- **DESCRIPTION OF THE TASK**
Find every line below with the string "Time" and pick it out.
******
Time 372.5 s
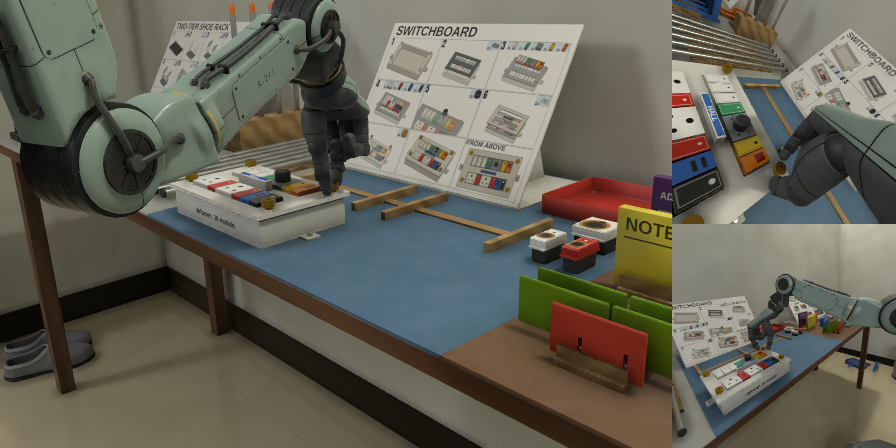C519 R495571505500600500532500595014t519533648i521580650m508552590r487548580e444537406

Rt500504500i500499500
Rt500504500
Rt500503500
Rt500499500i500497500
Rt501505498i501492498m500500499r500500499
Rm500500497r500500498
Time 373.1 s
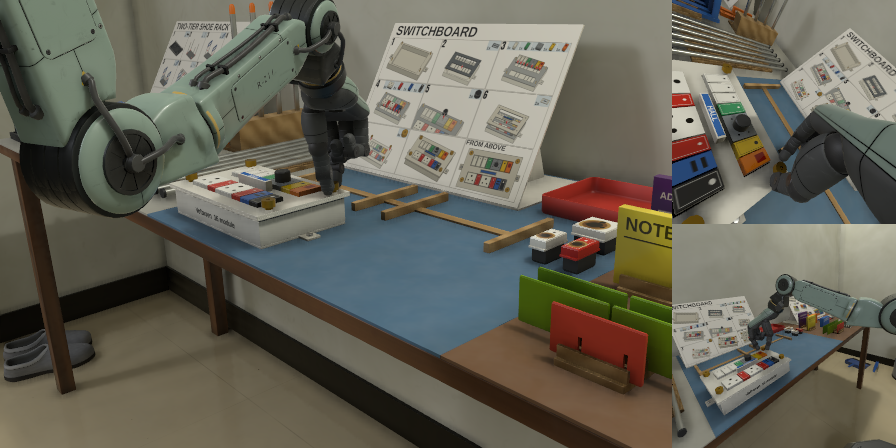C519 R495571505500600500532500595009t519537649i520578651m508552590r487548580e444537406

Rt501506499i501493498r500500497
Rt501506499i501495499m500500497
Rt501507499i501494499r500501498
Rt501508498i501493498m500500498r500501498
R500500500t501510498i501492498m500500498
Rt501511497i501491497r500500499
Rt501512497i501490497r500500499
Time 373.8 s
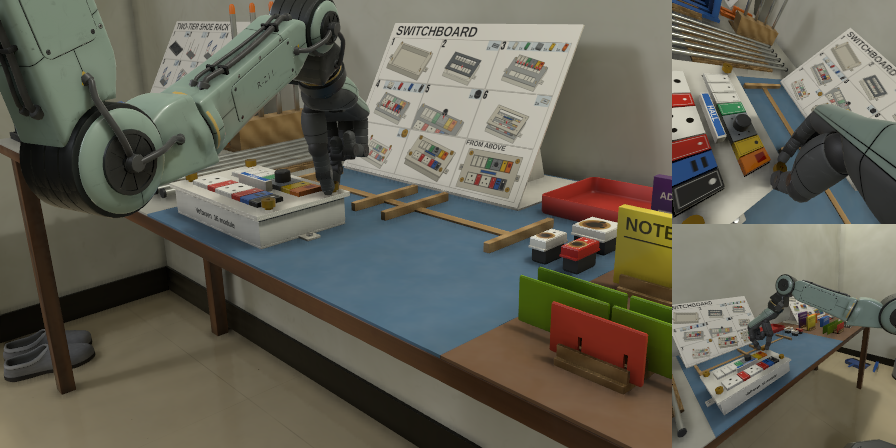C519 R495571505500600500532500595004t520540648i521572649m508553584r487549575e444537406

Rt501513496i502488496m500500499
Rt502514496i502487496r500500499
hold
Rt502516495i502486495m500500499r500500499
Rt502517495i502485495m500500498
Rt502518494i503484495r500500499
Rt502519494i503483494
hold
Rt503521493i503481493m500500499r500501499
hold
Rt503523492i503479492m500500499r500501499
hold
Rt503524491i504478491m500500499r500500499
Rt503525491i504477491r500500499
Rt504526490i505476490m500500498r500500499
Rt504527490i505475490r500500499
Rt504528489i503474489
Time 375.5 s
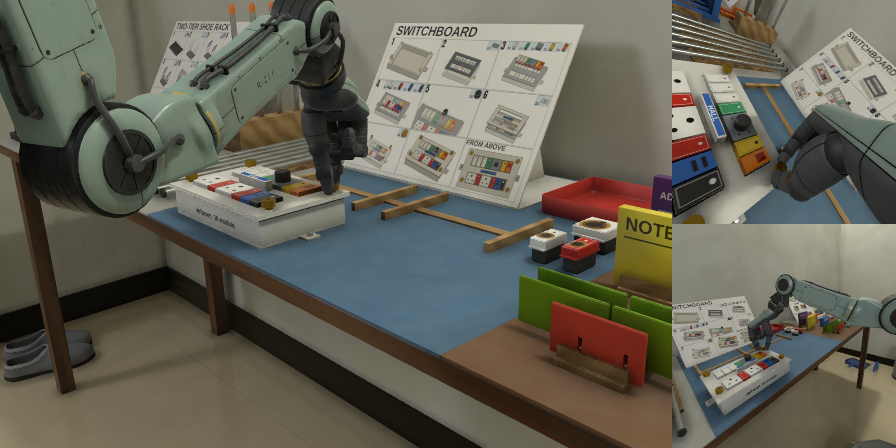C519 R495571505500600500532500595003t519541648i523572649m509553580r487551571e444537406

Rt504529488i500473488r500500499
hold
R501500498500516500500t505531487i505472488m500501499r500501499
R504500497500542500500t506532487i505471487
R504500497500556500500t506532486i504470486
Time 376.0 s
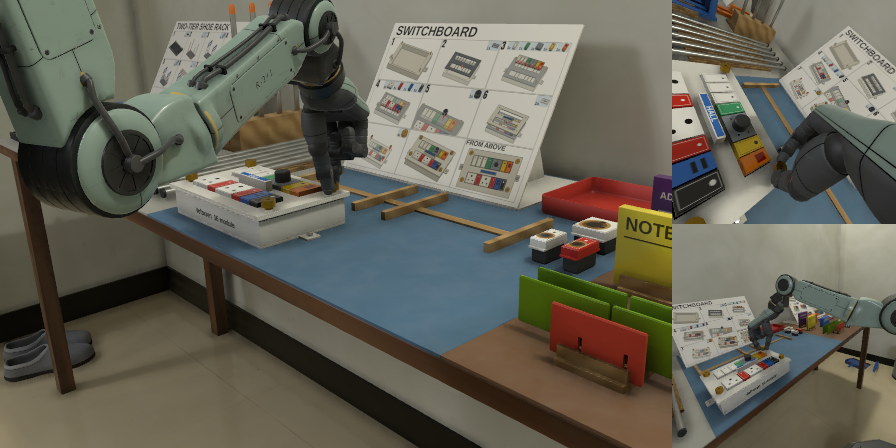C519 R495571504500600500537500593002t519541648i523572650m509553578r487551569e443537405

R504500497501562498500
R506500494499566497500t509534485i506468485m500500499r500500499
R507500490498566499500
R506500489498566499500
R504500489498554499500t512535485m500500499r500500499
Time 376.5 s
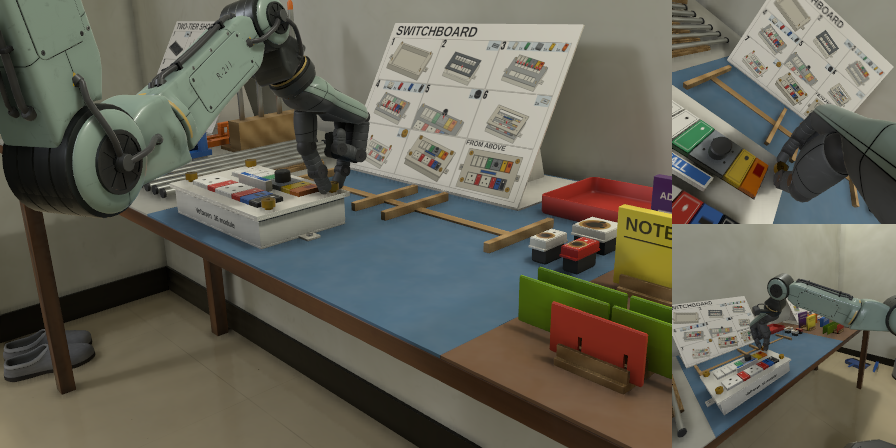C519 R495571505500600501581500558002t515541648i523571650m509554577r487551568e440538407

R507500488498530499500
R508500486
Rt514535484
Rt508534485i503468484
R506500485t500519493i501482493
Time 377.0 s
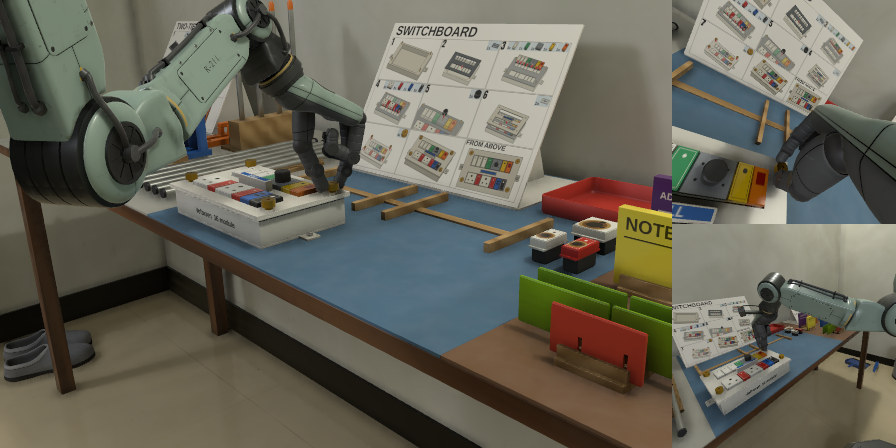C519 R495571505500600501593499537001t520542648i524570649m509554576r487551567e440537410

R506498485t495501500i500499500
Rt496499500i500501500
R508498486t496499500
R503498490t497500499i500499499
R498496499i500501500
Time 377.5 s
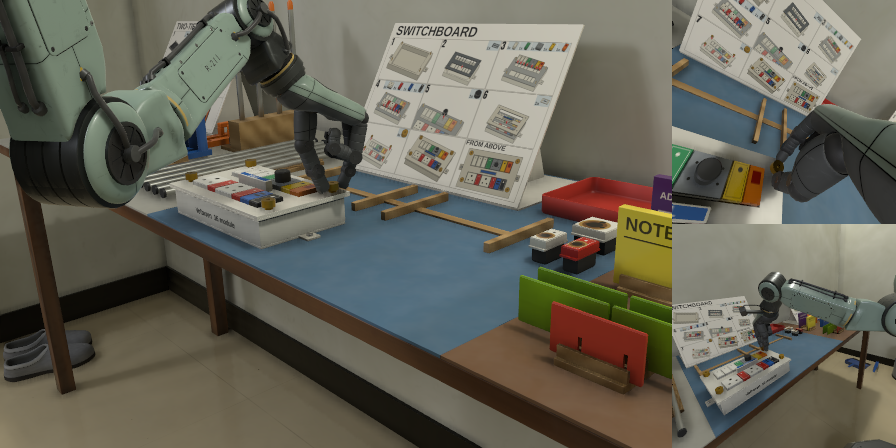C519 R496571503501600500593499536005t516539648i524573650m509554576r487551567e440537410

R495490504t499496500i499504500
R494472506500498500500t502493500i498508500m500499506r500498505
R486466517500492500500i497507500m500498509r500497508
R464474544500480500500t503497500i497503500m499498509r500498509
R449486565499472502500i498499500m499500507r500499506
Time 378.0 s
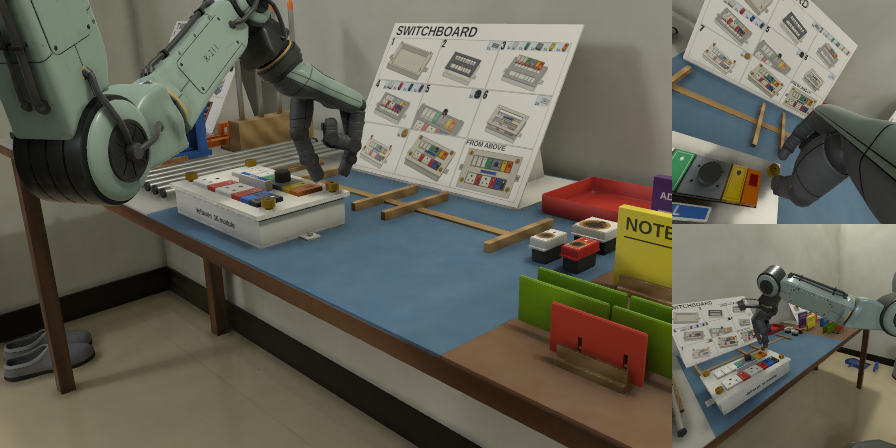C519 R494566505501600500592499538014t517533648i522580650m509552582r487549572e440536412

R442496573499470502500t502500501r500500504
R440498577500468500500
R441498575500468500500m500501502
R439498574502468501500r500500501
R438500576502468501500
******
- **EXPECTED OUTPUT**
Time 372.5 s
Time 373.1 s
Time 373.8 s
Time 375.5 s
Time 376.0 s
Time 376.5 s
Time 377.0 s
Time 377.5 s
Time 378.0 s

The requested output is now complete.